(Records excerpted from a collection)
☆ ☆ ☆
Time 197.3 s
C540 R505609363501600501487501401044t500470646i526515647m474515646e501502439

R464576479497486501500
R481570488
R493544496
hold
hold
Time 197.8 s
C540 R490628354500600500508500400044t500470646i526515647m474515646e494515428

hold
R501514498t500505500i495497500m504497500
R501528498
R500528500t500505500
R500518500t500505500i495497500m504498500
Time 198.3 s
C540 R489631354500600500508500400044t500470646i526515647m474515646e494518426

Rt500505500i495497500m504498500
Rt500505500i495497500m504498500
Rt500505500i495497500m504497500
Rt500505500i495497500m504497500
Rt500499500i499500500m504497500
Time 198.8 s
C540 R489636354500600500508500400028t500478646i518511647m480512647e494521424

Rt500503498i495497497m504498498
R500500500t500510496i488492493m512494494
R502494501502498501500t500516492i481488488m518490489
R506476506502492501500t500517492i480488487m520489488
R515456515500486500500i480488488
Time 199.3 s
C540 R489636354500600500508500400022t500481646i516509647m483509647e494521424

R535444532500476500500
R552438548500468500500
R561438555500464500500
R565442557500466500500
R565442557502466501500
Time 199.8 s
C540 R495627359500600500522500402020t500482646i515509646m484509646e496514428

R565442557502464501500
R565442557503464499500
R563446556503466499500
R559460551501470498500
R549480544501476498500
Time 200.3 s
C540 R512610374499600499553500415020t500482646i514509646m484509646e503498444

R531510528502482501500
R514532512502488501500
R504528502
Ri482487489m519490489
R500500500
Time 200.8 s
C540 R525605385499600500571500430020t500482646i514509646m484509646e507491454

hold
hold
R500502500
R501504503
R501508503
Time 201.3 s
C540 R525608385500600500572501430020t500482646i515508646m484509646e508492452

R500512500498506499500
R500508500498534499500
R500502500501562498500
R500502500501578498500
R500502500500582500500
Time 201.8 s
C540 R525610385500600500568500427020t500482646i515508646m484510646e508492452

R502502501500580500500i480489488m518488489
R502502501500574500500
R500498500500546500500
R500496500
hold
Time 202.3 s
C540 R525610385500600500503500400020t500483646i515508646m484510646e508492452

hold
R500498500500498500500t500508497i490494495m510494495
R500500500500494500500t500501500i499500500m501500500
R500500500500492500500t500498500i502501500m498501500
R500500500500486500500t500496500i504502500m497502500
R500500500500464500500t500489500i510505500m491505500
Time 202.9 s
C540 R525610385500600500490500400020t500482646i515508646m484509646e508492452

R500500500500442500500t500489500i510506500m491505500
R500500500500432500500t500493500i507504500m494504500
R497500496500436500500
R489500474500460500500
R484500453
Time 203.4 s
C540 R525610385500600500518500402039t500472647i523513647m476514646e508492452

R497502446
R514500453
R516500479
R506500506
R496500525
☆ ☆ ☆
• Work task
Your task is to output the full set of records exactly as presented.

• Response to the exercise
Time 197.3 s
C540 R505609363501600501487501401044t500470646i526515647m474515646e501502439

R464576479497486501500
R481570488
R493544496
hold
hold
Time 197.8 s
C540 R490628354500600500508500400044t500470646i526515647m474515646e494515428

hold
R501514498t500505500i495497500m504497500
R501528498
R500528500t500505500
R500518500t500505500i495497500m504498500
Time 198.3 s
C540 R489631354500600500508500400044t500470646i526515647m474515646e494518426

Rt500505500i495497500m504498500
Rt500505500i495497500m504498500
Rt500505500i495497500m504497500
Rt500505500i495497500m504497500
Rt500499500i499500500m504497500
Time 198.8 s
C540 R489636354500600500508500400028t500478646i518511647m480512647e494521424

Rt500503498i495497497m504498498
R500500500t500510496i488492493m512494494
R502494501502498501500t500516492i481488488m518490489
R506476506502492501500t500517492i480488487m520489488
R515456515500486500500i480488488
Time 199.3 s
C540 R489636354500600500508500400022t500481646i516509647m483509647e494521424

R535444532500476500500
R552438548500468500500
R561438555500464500500
R565442557500466500500
R565442557502466501500
Time 199.8 s
C540 R495627359500600500522500402020t500482646i515509646m484509646e496514428

R565442557502464501500
R565442557503464499500
R563446556503466499500
R559460551501470498500
R549480544501476498500
Time 200.3 s
C540 R512610374499600499553500415020t500482646i514509646m484509646e503498444

R531510528502482501500
R514532512502488501500
R504528502
Ri482487489m519490489
R500500500
Time 200.8 s
C540 R525605385499600500571500430020t500482646i514509646m484509646e507491454

hold
hold
R500502500
R501504503
R501508503
Time 201.3 s
C540 R525608385500600500572501430020t500482646i515508646m484509646e508492452

R500512500498506499500
R500508500498534499500
R500502500501562498500
R500502500501578498500
R500502500500582500500
Time 201.8 s
C540 R525610385500600500568500427020t500482646i515508646m484510646e508492452

R502502501500580500500i480489488m518488489
R502502501500574500500
R500498500500546500500
R500496500
hold
Time 202.3 s
C540 R525610385500600500503500400020t500483646i515508646m484510646e508492452

hold
R500498500500498500500t500508497i490494495m510494495
R500500500500494500500t500501500i499500500m501500500
R500500500500492500500t500498500i502501500m498501500
R500500500500486500500t500496500i504502500m497502500
R500500500500464500500t500489500i510505500m491505500
Time 202.9 s
C540 R525610385500600500490500400020t500482646i515508646m484509646e508492452

R500500500500442500500t500489500i510506500m491505500
R500500500500432500500t500493500i507504500m494504500
R497500496500436500500
R489500474500460500500
R484500453
Time 203.4 s
C540 R525610385500600500518500402039t500472647i523513647m476514646e508492452

R497502446
R514500453
R516500479
R506500506
R496500525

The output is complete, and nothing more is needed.